After Alice disappears behind the cafeteria door, he pulls me over to the side of the building and pushes me gently against the brick. We're lost in each other's eyes, and I'm suddenly unable to control my breathing. His eyes dip to my mouth, then raise again, but he looks sleepy now.

"Yes, Bella?" he asks shakily.

"Yes," I say, my fingers pulling at his shirt. He comes to me slowly, never once breaking his gaze and I'm dying and being reborn by the second. Finally, finally, he's near enough that I feel his breath and heat, and I make a sound because he's just hovering his mouth over mine. The palm of his hand comes to rest on my neck, fingers curling into my hair, tilting my head back, readying me for his kiss.

"You're mine," he says against my mouth and I gasp and open for him, and he presses his lips soft, so soft and hot, against mine. Oh! My first kiss, and I'm lost in the intensity of it, clinging to him as my knees go weak, and he catches me up against him. Fingers digging into my neck and lower back, his mouth insistent on mine, his breathing growing more and more ragged. It's like he can't get enough of me, and I suddenly, inconveniently, remember that it isn't real. That he isn't real, and I feel as if I'm dying.

"I'm dreaming," I sob against his lips, and he flinches away from me.

"You're not," he growls, his face flushed and desperately unhappy.

He'd turned away from me, hands on top of his head, tugging at his hair. When I took a step toward him, I fell out of my dream hard. Out of my bed face-first, my limbs crippled and numb.

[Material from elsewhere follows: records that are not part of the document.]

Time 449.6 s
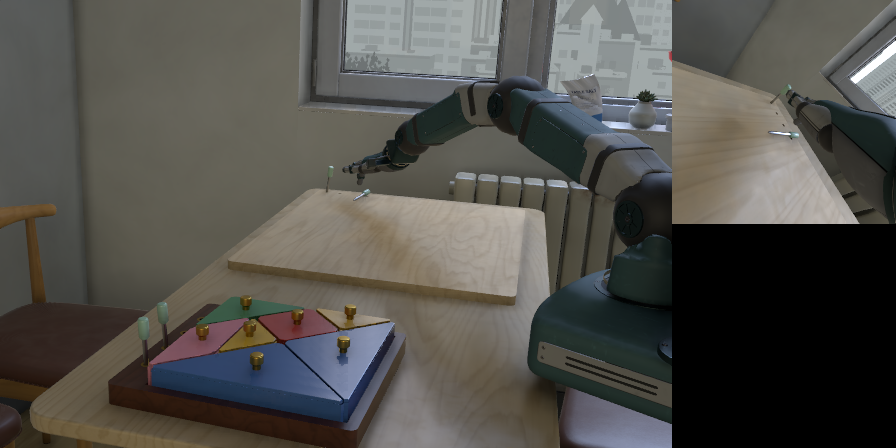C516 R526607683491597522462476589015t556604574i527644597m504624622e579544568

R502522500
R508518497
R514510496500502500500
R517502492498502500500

It's the same feeling I have now, colored worse by the depth of my feelings for him, and a lack of concern for my own.

. . . . .

"Here," Mom says. I reach for the box and see that it's a pair of Wahoo dishwashing gloves long enough to go up to my elbows. Purple, with a cotton flocked liner. "I can't believe that place doesn't have a pair of hypoallergenic gloves for you."

Nonplussed, I stare down at the box.

"You're welcome. That's ten dollars for the gloves, and eight for the Cortizone-10 lotion," she says and hands me a red tube. "If you've let the condition of your hands go on this long to make your dad and I feel guilty, it's not working. Regardless, we do expect you to take care of yourself."

"Yes, I'm sorry." I seem to be saying that a lot lately, and she just looks at me. Unhappy eyes, upside down smile.

"Where is your head, Bella?"

Not here, but I'm not sure, not sure, not sure where . . . "I'll go get the money."

She catches me up in her arms. "I don't want the money, I want my daughter."

Any other time if I'd heard such raw pain in my mom's voice, I would have broken down into tears and given her whatever she wanted, but I'm cold from the inside out.

Because this is what being awake feels like.